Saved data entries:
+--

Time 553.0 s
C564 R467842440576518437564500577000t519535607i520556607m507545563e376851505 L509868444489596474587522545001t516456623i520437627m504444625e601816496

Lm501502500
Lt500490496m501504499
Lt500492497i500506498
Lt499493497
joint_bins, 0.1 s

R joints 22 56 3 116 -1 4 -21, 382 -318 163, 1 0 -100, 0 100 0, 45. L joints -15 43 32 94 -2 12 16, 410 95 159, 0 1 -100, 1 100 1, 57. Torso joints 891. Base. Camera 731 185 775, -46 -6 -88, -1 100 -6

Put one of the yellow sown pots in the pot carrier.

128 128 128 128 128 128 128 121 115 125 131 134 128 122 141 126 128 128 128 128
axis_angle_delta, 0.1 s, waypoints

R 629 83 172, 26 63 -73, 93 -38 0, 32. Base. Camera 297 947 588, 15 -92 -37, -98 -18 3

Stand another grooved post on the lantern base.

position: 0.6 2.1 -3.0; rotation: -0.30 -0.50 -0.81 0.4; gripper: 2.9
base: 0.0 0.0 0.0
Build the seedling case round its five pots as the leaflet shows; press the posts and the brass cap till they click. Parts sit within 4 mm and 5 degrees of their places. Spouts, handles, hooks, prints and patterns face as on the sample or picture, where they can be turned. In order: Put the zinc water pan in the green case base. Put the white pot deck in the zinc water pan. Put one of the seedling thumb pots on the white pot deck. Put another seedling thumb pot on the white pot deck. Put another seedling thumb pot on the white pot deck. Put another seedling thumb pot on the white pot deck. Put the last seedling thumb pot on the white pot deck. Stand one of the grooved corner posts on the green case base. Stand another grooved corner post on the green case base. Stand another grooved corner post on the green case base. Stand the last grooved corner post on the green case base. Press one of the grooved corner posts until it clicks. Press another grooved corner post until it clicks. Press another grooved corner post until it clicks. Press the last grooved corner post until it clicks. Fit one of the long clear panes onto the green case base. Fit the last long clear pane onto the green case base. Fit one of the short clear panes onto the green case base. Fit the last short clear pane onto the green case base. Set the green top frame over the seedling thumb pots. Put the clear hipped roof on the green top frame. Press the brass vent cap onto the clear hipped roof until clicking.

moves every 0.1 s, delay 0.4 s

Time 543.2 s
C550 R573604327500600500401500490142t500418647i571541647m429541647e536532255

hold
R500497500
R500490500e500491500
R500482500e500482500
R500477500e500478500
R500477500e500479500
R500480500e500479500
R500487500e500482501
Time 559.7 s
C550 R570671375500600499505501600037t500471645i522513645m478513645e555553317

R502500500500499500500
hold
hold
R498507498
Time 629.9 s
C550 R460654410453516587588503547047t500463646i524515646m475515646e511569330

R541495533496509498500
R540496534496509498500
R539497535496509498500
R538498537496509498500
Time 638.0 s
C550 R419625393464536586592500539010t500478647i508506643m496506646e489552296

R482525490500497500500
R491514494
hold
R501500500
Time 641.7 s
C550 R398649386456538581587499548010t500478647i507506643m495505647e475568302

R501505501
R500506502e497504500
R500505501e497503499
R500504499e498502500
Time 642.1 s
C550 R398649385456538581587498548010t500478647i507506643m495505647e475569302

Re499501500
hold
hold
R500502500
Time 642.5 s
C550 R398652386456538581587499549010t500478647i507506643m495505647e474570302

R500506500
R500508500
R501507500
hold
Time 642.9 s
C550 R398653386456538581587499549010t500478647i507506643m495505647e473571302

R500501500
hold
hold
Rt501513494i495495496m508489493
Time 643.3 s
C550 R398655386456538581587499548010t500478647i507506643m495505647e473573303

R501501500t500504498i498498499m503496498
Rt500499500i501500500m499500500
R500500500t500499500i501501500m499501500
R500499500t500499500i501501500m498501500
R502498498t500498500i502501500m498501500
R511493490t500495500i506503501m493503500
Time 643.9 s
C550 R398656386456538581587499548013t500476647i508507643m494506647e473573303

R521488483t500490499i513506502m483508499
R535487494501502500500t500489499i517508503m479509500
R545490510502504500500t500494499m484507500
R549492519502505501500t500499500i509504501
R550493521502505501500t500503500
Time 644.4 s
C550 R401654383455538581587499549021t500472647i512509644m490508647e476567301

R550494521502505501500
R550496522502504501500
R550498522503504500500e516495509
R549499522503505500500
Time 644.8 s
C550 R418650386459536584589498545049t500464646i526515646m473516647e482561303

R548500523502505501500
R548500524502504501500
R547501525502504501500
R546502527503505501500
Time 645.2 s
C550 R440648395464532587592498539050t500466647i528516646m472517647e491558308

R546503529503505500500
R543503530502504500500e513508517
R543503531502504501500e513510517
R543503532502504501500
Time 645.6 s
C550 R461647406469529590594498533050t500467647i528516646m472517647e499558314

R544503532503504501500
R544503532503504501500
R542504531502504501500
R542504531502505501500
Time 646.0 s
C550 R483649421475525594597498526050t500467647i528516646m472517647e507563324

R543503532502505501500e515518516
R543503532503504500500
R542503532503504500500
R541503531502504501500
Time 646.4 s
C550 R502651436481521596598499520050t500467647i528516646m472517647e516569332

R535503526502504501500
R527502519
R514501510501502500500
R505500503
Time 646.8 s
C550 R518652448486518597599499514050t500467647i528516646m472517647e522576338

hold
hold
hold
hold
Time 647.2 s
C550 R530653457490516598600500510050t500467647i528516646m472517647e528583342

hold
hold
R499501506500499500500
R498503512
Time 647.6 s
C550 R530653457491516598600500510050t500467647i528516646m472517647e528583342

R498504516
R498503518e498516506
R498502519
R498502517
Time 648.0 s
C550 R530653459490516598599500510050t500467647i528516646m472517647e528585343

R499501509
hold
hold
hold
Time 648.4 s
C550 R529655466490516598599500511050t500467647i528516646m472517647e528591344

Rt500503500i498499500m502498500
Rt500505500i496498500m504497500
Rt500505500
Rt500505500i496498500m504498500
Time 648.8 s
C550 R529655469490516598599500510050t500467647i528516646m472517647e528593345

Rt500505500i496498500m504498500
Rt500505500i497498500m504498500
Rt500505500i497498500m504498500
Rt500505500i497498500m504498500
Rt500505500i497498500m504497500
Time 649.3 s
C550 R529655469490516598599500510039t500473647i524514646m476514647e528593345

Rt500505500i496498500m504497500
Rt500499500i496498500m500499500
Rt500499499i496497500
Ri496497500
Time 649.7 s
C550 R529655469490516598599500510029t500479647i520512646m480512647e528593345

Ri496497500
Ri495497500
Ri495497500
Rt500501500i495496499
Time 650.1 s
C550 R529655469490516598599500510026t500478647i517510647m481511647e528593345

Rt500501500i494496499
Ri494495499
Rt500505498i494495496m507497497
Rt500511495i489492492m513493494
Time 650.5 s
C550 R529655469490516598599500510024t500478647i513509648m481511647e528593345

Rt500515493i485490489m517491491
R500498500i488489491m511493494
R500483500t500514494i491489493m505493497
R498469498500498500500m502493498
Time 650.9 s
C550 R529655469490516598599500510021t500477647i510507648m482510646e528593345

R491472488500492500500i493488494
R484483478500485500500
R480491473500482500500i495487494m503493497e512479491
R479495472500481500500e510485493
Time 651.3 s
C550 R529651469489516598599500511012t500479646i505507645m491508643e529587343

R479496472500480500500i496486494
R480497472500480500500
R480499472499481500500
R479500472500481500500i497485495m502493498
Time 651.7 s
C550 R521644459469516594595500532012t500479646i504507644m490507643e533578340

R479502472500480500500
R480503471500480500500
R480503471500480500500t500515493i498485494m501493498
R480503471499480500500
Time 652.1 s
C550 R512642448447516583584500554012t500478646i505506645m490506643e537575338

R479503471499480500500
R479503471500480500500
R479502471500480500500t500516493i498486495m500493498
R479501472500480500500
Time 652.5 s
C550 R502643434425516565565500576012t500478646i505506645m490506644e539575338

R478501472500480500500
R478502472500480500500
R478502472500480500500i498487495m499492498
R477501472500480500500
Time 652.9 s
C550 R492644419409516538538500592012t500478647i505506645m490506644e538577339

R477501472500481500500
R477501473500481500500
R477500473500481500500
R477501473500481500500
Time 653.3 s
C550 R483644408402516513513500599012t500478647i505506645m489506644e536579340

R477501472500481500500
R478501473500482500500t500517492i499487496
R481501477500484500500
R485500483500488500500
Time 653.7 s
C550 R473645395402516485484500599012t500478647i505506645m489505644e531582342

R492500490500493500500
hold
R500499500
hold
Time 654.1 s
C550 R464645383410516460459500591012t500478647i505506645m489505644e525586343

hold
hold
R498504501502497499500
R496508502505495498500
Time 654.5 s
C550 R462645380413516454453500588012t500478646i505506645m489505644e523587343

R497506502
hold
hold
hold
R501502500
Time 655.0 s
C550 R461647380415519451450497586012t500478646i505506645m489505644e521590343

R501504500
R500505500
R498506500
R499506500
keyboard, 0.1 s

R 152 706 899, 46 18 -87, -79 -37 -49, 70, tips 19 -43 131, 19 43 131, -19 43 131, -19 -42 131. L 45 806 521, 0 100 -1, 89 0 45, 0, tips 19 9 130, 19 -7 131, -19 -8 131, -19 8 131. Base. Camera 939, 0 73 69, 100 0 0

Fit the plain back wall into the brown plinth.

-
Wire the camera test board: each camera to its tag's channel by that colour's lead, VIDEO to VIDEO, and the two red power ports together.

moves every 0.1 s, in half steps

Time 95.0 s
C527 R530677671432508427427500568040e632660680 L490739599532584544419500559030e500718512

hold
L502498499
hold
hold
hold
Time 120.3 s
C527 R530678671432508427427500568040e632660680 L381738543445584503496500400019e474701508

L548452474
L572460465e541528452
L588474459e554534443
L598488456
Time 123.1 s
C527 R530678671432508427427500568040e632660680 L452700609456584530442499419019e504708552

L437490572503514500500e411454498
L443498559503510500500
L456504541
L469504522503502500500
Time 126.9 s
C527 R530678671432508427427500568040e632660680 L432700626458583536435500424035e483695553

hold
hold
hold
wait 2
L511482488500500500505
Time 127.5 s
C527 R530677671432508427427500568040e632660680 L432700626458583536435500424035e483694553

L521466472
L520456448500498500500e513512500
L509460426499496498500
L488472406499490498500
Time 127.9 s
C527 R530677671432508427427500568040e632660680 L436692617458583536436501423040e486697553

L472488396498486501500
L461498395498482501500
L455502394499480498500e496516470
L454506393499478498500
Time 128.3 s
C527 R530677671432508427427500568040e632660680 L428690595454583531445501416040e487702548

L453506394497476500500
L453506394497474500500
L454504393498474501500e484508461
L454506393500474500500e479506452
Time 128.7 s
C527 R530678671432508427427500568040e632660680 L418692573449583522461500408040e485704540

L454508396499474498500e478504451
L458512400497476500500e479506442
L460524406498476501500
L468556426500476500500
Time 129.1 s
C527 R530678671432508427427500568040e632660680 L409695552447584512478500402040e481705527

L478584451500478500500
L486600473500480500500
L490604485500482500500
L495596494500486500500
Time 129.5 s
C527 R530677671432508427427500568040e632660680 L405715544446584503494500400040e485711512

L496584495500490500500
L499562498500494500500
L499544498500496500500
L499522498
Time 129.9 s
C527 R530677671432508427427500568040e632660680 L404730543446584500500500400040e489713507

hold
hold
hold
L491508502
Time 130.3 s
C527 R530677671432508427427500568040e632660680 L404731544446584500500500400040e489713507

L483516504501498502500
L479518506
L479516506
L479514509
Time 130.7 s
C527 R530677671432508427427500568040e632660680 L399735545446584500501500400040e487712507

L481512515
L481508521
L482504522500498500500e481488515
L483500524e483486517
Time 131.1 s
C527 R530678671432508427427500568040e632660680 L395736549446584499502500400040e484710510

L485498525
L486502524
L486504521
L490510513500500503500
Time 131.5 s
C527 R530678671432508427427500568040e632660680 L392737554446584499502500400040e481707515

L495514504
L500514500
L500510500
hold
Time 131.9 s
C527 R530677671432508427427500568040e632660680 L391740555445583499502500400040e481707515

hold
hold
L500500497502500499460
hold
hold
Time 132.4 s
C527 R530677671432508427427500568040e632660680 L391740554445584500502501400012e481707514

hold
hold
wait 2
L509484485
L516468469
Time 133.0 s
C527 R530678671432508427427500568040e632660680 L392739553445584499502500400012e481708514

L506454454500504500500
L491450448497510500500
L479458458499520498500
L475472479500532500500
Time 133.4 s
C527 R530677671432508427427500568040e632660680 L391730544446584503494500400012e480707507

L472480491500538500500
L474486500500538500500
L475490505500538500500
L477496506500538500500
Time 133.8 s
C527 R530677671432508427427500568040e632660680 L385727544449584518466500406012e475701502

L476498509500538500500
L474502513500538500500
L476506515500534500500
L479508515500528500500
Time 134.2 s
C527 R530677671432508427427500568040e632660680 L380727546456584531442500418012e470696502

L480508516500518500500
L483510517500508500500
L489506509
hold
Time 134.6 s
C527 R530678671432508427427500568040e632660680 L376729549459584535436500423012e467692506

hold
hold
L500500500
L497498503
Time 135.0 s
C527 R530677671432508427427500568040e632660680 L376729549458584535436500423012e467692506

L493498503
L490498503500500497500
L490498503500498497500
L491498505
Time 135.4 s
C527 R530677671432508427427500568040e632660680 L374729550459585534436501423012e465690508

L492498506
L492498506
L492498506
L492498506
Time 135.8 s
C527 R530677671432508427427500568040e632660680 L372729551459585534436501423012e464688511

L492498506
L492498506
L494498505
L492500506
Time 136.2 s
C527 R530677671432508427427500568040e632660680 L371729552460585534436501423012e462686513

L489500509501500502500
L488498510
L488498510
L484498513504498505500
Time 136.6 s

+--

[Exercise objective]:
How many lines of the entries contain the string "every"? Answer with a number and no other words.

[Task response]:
2